Пан Лохманович, величавый, как всегда, спокойно согласился.
— Pro forma, благодетель, pro forma, — говорил обрадованный Погорельский. — Только чтобы зажать рты низкой черни.
Обыск подходил к концу без всякого результата. «Имею мало… что имею — мое!» — повторял Лохманович. Собирались уже уходить, когда один из мужиков, допущенный в качестве депутата, разгреб в углу погреба кучу мякины: под ней оказались рядом обе кадушки…
Подхватив их тотчас же на плечи, мужики торжественно понесли находку к капитану, с криками торжества, с песнями, с «гвалтом и тумультом»…

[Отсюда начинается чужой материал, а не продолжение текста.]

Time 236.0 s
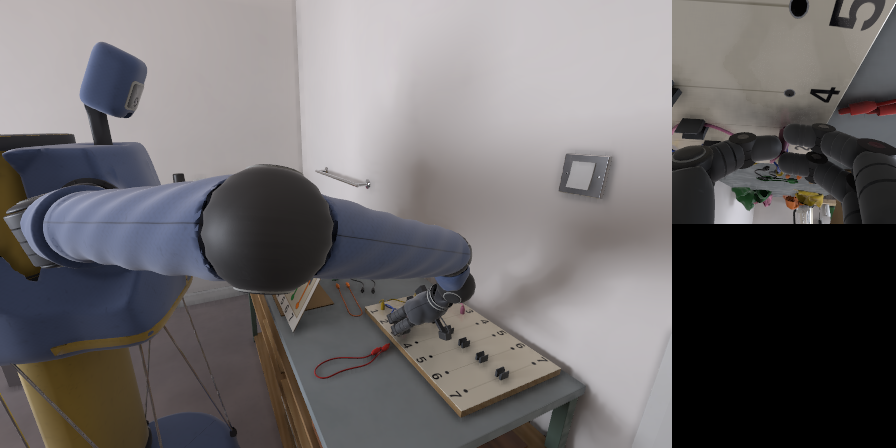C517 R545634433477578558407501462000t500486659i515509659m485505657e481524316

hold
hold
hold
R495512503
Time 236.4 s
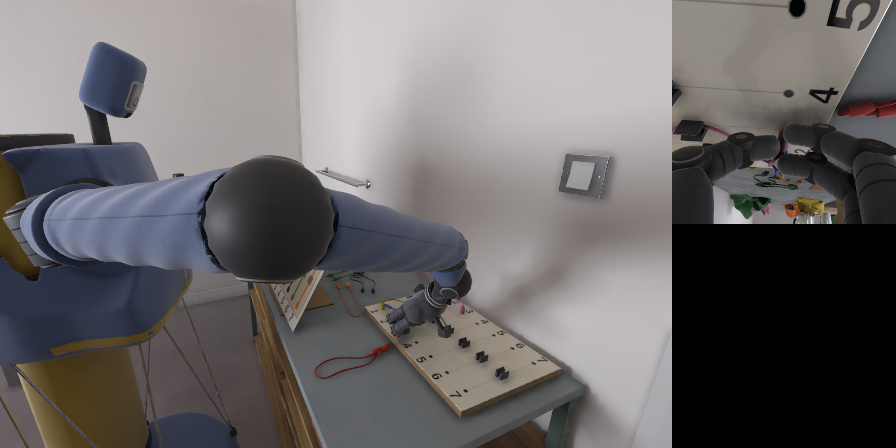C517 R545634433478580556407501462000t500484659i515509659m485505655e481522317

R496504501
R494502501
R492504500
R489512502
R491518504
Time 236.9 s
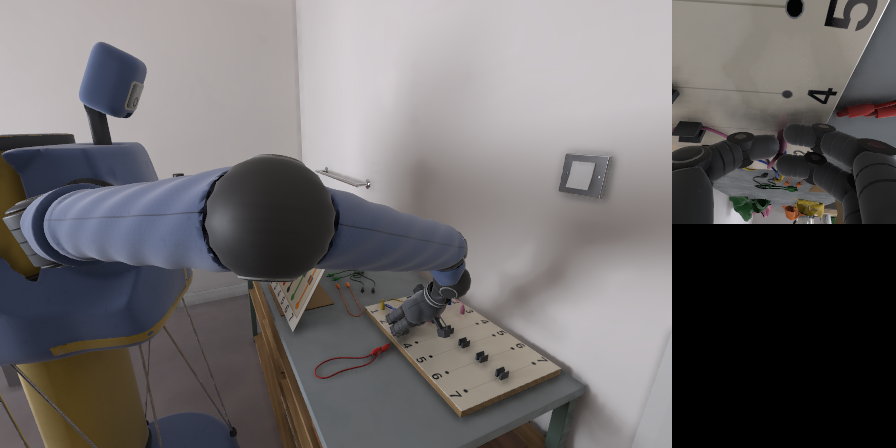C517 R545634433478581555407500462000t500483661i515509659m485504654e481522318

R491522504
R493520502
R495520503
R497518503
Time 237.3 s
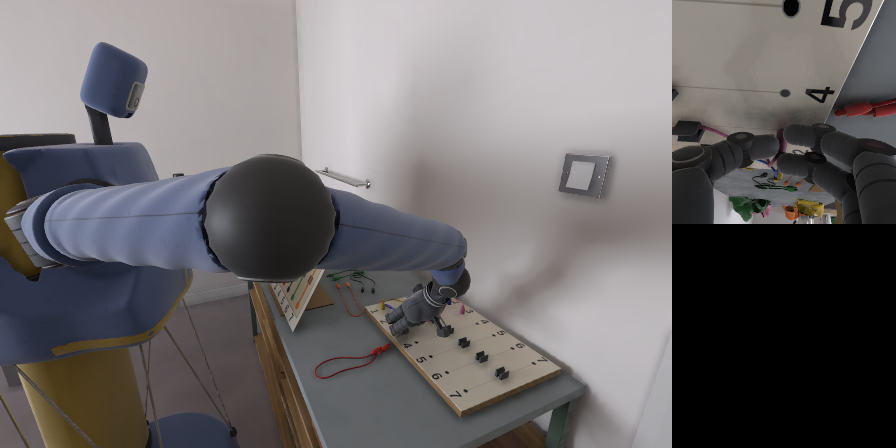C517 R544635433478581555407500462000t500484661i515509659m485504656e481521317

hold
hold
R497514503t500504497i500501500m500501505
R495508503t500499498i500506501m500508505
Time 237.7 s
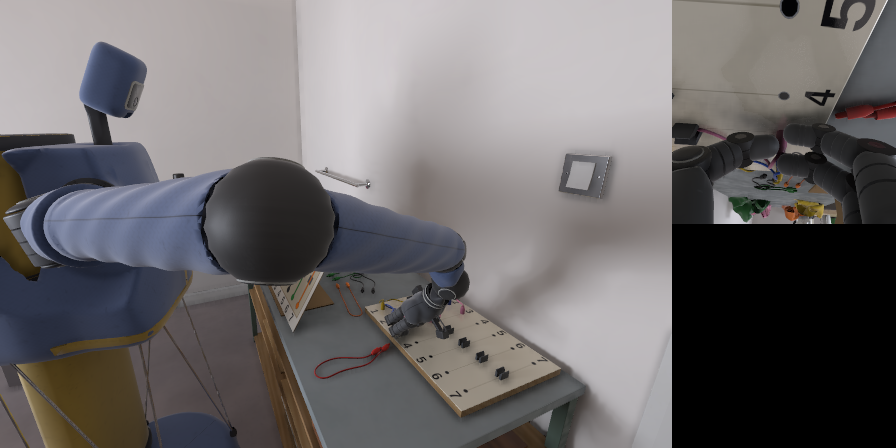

Это был жестокий удар всему панству. Пан Погорельский плакал, как бобр, по выражению капитана, оплакивая порчу нравов, — periculum in mores nobilitatis harnolusiensis [21]. Только сам Лохманович отнесся к неприятной случайности вполне философски. Дня через два, спокойный и величавый, как всегда, он явился к капитану.
— Не лучше ли, уважаемый собрат и сосед, бросить это грязное дело, — сказал он. — Ну случилось там… с кем не бывает… Стоит ли мешать судейских крючков в соседские дела?..
Капитан был человек вспыльчивый, но очень добродушный и умевший брать многое в жизни со стороны юмора. Кроме того, это было, кажется, незадолго до освобождения крестьян. Чувствовалась потребность единения… Капитан не только не начал дела, простив «маленькую случайность», но впоследствии ни одно семейное событие в его доме, когда из трубы неслись разные вкусные запахи, не обходилось без присутствия живописной фигуры Лохмановича…
Но едва ли не самыми замечательными представителями этого измельчавшего шляхетства были два брата Банькевича. Один — «заведомый ябедник» (был в старину такой официальный термин), другой — увы! — конокрад.
Наружность у Антония (так звали ябедника) была необыкновенно сладостная. Круглая фигура, большой живот, маленькая лысая голова, сизый нос и добродушные глаза, светившиеся любовью к ближним. Когда он сидел в кресле, сложив пухлые руки на животе, вращая большими пальцами, и с тихой улыбкой глядел на собеседника, — его можно было бы принять за олицетворение спокойной совести. В действительности это был опасный хищник.